Слова мистифа были произнесены каким-то странным тоном, оцарапавшим слух Миляги, но несмотря на это он продолжил расспросы.
– С чего бы это мне хотеть забыть? – сказал он.
Пай оглядел уходящий вдаль путь. На горизонте висело облако пыли, но сквозь него кое-где проглядывало чистое небо.
– Ну? – сказал Миляга.
– Может быть, потому, что воспоминание причиняло тебе слишком сильную боль, – сказал Пай, не глядя на него.
Эти слова показались Миляге на слух еще более неприятными, чем предшествовавший им ответ. Он уловил их смысл, но лишь с очень большим трудом.
– Прекрати
– Что прекратить?
– Говорить со мной таким тоном. Меня просто наизнанку выворачивает.
– А что я такого сказал? – спросил Пай. – Ничего я не сказал. – Голос его по-прежнему звучал искаженно, но уже не так сильно.
– Ну так расскажи мне о пневме, – сказал Миляга. – Я хочу знать, откуда у меня появилась такая сила.
Пай начал отвечать, но на этот раз слова звучали так исковеркано, а звук показался Миляге таким отвратительным, что ему словно ударили кулаком в живот, приведя в смятение пребывавшую там порцию тушеного мяса.
– Господи! – воскликнул он, схватившись за живот в тщетной попытке унять неприятные ощущения. – Что за шутки ты со мной шутишь?
– Это не я, – запротестовал Пай. – Дело в тебе самом. Просто ты не хочешь слышать то, что я говорю.
– Нет, я хочу, – утирая выступившие вокруг рта капли холодного пота. – Я хочу услышать ответы. Прямые и откровенные ответы!
Нахмурившись, Пай снова заговорил, но при первых же звуках его голоса волны тошноты с новой силой поднялись внутри Миляги. В животе у него была такая боль, что он согнулся пополам, но разрази его гром, если он не услышит от мистифа все, что ему нужно. Это уже превратилось в дело принципа. Он попытался смотреть на губы мистифа из-под прикрытых век, но через несколько слов мистиф замолчал.
– Скажи мне! – потребовал Миляга, решившись заставить Пая повиноваться ему, даже если он и не сумеет уловить смысл его слов. – Что я такого сделал? Почему мне было так необходимо забыть это? Скажи мне!
С крайней неохотой на лице мистиф снова открыл рот, но его слова были так безнадежно исковерканы, что Миляга едва ли мог уловить хотя бы крупицу их смысла.
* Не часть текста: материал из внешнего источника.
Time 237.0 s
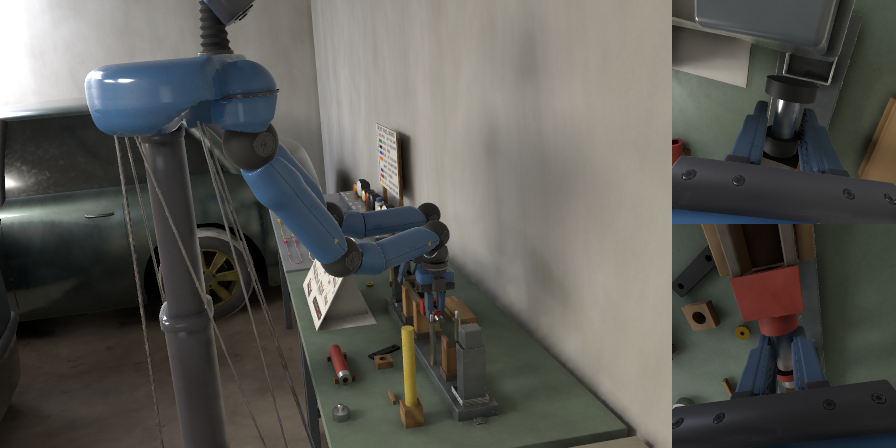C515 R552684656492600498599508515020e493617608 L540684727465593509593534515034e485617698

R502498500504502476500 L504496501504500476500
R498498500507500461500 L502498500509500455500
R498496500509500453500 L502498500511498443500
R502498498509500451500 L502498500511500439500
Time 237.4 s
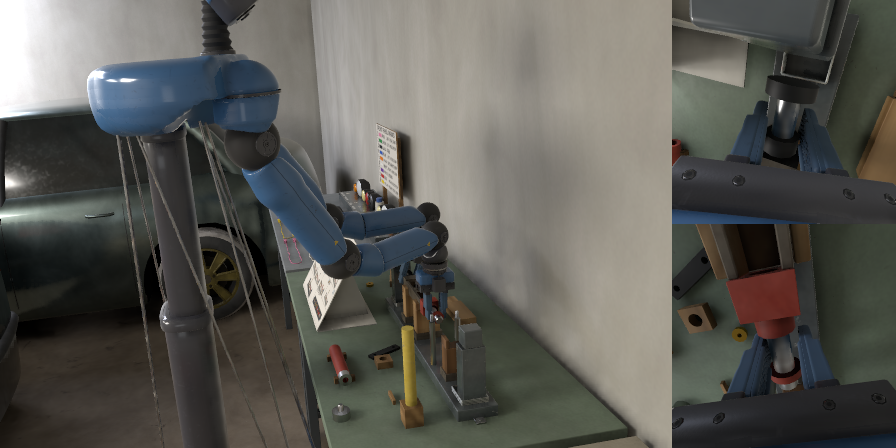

Что-то насчет силы. Что-то насчет смерти.
Выдержав испытание, он отмахнулся от источника этих омерзительных звуков и огляделся вокруг в поисках зрелища, которое смогло бы благотворно подействовать на его внутренности. Но вокруг него был сплетен заговор маленьких гнусностей: крыса строила свое жалкое логово под рельсом, железнодорожный путь уводил его взгляд в облако пыли, мертвый зарзи у его ног, с раздавленным яйцеводом, забрызгал каменную плиту своими неродившимися детьми. Эта последняя картина, при всей своей мерзостности, навела его на мысли о еде. Фирменное блюдо в гавани Изорддеррекса: рыба внутри рыбы внутри рыбы, и самая маленькая из них полна икры. Это доконало его. Он дотащился до края платформы, и его вырвало на рельсы. В желудке у него было не так уж много пищи, но волны рвоты накатывали одна за другой, пока внутри него не поселилась адская боль, и слезы не побежали у него из глаз. Наконец он отошел от края платформы. Его била дрожь. Запах рвоты до сих пор стоял в его ноздрях, но спазмы потихоньку ослабевали. Краем глаза он увидел, как Пай подходит к нему.
– Не приближайся! – крикнул он. – Я не желаю, чтобы ты прикасался ко мне.
Он повернулся спиной к своей блевотине и к тому, кто стал ее причиной, и отправился в относительную прохладу зала ожидания. Там он сел на жесткую деревянную скамейку, прислонился головой к стене и закрыл глаза. Когда боль уменьшилась и в конце концов исчезла, мысли его обратились к той цели, которая скрывалась за этим нападением Пая. За прошедшие месяцы он несколько раз расспрашивал мистифа о проблеме силы: откуда она берется и как, в частности, случилось, что она появилась у него, Миляги. Ответы Пая были крайне туманными, да
– Миляга...
– Пошел на хер.
– Поезд, Миляга...
– Что еще?
– Поезд подъезжает.
Он открыл глаза. Мистиф с грустным видом стоял в дверях.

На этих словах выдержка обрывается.